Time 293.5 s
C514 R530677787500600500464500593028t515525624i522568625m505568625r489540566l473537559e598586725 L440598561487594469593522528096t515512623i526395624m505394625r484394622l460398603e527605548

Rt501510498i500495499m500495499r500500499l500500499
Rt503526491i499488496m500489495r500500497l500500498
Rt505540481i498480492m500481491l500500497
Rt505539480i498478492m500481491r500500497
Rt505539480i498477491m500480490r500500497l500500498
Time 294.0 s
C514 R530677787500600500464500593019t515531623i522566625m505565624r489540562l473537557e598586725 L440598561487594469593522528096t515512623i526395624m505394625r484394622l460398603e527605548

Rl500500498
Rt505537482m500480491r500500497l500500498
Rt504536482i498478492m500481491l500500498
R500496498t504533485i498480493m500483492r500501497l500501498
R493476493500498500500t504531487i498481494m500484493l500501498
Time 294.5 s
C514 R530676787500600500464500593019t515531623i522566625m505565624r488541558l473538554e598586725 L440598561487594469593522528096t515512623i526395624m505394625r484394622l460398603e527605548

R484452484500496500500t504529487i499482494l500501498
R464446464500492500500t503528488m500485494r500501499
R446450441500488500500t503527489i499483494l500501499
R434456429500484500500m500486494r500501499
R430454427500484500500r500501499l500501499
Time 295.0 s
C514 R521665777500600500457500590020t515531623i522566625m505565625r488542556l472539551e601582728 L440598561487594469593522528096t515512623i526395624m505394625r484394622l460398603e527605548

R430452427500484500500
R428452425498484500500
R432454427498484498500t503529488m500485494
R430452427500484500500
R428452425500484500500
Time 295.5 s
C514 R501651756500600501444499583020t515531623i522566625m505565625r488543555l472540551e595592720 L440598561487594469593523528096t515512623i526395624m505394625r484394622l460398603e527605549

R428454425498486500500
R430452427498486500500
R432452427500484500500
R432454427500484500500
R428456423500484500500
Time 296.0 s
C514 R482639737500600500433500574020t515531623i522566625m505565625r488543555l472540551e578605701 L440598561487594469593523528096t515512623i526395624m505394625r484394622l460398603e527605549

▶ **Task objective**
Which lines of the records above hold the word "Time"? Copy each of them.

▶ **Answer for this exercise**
Time 293.5 s
Time 294.0 s
Time 294.5 s
Time 295.0 s
Time 295.5 s
Time 296.0 s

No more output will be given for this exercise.